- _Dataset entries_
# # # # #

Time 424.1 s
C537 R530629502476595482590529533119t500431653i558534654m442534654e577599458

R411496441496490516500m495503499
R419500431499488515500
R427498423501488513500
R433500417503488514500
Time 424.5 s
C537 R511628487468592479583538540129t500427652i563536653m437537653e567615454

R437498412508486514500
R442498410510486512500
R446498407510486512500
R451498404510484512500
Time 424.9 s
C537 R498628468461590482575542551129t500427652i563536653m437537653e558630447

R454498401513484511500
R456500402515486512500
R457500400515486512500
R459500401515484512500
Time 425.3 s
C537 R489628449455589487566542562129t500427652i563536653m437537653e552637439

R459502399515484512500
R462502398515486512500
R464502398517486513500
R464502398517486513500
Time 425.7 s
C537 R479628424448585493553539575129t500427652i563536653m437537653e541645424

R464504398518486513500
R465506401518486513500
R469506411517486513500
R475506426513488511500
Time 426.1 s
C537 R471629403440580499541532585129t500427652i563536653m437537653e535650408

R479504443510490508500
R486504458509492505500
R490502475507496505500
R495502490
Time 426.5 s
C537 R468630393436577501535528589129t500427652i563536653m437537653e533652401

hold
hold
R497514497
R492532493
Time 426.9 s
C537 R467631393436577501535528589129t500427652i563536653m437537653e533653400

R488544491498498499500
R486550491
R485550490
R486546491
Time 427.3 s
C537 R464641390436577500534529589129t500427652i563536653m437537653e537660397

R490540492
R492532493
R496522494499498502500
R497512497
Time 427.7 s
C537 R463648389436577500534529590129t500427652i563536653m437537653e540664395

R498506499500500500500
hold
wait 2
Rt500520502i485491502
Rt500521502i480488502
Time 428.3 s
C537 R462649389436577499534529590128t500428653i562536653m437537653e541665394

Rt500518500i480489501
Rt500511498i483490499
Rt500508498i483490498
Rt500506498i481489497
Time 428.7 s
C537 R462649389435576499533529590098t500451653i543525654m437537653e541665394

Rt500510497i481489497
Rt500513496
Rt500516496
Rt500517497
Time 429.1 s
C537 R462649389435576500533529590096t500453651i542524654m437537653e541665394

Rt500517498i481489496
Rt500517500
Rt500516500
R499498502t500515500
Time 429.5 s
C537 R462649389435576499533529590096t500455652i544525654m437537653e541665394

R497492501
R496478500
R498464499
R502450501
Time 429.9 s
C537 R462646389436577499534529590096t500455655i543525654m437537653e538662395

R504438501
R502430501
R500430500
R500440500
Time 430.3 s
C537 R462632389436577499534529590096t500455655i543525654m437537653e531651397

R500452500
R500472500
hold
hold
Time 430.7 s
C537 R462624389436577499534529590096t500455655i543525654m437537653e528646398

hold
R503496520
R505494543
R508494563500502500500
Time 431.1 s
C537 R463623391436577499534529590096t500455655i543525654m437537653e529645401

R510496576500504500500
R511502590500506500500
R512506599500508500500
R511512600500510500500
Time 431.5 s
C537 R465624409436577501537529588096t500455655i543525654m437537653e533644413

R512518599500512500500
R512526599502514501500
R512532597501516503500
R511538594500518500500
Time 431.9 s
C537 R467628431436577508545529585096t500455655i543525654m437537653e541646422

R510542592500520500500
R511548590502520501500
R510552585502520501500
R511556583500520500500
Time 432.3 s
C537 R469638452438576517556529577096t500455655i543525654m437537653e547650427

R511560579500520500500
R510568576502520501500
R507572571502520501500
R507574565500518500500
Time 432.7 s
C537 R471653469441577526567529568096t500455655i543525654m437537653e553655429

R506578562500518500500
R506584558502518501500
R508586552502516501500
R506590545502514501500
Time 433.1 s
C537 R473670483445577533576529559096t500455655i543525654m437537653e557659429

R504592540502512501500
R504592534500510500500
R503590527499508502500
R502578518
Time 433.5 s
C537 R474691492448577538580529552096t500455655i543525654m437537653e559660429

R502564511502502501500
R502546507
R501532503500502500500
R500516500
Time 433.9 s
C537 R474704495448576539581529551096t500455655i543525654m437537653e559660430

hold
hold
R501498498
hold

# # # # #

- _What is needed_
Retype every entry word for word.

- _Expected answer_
Time 424.1 s
C537 R530629502476595482590529533119t500431653i558534654m442534654e577599458

R411496441496490516500m495503499
R419500431499488515500
R427498423501488513500
R433500417503488514500
Time 424.5 s
C537 R511628487468592479583538540129t500427652i563536653m437537653e567615454

R437498412508486514500
R442498410510486512500
R446498407510486512500
R451498404510484512500
Time 424.9 s
C537 R498628468461590482575542551129t500427652i563536653m437537653e558630447

R454498401513484511500
R456500402515486512500
R457500400515486512500
R459500401515484512500
Time 425.3 s
C537 R489628449455589487566542562129t500427652i563536653m437537653e552637439

R459502399515484512500
R462502398515486512500
R464502398517486513500
R464502398517486513500
Time 425.7 s
C537 R479628424448585493553539575129t500427652i563536653m437537653e541645424

R464504398518486513500
R465506401518486513500
R469506411517486513500
R475506426513488511500
Time 426.1 s
C537 R471629403440580499541532585129t500427652i563536653m437537653e535650408

R479504443510490508500
R486504458509492505500
R490502475507496505500
R495502490
Time 426.5 s
C537 R468630393436577501535528589129t500427652i563536653m437537653e533652401

hold
hold
R497514497
R492532493
Time 426.9 s
C537 R467631393436577501535528589129t500427652i563536653m437537653e533653400

R488544491498498499500
R486550491
R485550490
R486546491
Time 427.3 s
C537 R464641390436577500534529589129t500427652i563536653m437537653e537660397

R490540492
R492532493
R496522494499498502500
R497512497
Time 427.7 s
C537 R463648389436577500534529590129t500427652i563536653m437537653e540664395

R498506499500500500500
hold
wait 2
Rt500520502i485491502
Rt500521502i480488502
Time 428.3 s
C537 R462649389436577499534529590128t500428653i562536653m437537653e541665394

Rt500518500i480489501
Rt500511498i483490499
Rt500508498i483490498
Rt500506498i481489497
Time 428.7 s
C537 R462649389435576499533529590098t500451653i543525654m437537653e541665394

Rt500510497i481489497
Rt500513496
Rt500516496
Rt500517497
Time 429.1 s
C537 R462649389435576500533529590096t500453651i542524654m437537653e541665394

Rt500517498i481489496
Rt500517500
Rt500516500
R499498502t500515500
Time 429.5 s
C537 R462649389435576499533529590096t500455652i544525654m437537653e541665394

R497492501
R496478500
R498464499
R502450501
Time 429.9 s
C537 R462646389436577499534529590096t500455655i543525654m437537653e538662395

R504438501
R502430501
R500430500
R500440500
Time 430.3 s
C537 R462632389436577499534529590096t500455655i543525654m437537653e531651397

R500452500
R500472500
hold
hold
Time 430.7 s
C537 R462624389436577499534529590096t500455655i543525654m437537653e528646398

hold
R503496520
R505494543
R508494563500502500500
Time 431.1 s
C537 R463623391436577499534529590096t500455655i543525654m437537653e529645401

R510496576500504500500
R511502590500506500500
R512506599500508500500
R511512600500510500500
Time 431.5 s
C537 R465624409436577501537529588096t500455655i543525654m437537653e533644413

R512518599500512500500
R512526599502514501500
R512532597501516503500
R511538594500518500500
Time 431.9 s
C537 R467628431436577508545529585096t500455655i543525654m437537653e541646422

R510542592500520500500
R511548590502520501500
R510552585502520501500
R511556583500520500500
Time 432.3 s
C537 R469638452438576517556529577096t500455655i543525654m437537653e547650427

R511560579500520500500
R510568576502520501500
R507572571502520501500
R507574565500518500500
Time 432.7 s
C537 R471653469441577526567529568096t500455655i543525654m437537653e553655429

R506578562500518500500
R506584558502518501500
R508586552502516501500
R506590545502514501500
Time 433.1 s
C537 R473670483445577533576529559096t500455655i543525654m437537653e557659429

R504592540502512501500
R504592534500510500500
R503590527499508502500
R502578518
Time 433.5 s
C537 R474691492448577538580529552096t500455655i543525654m437537653e559660429

R502564511502502501500
R502546507
R501532503500502500500
R500516500
Time 433.9 s
C537 R474704495448576539581529551096t500455655i543525654m437537653e559660430

hold
hold
R501498498
hold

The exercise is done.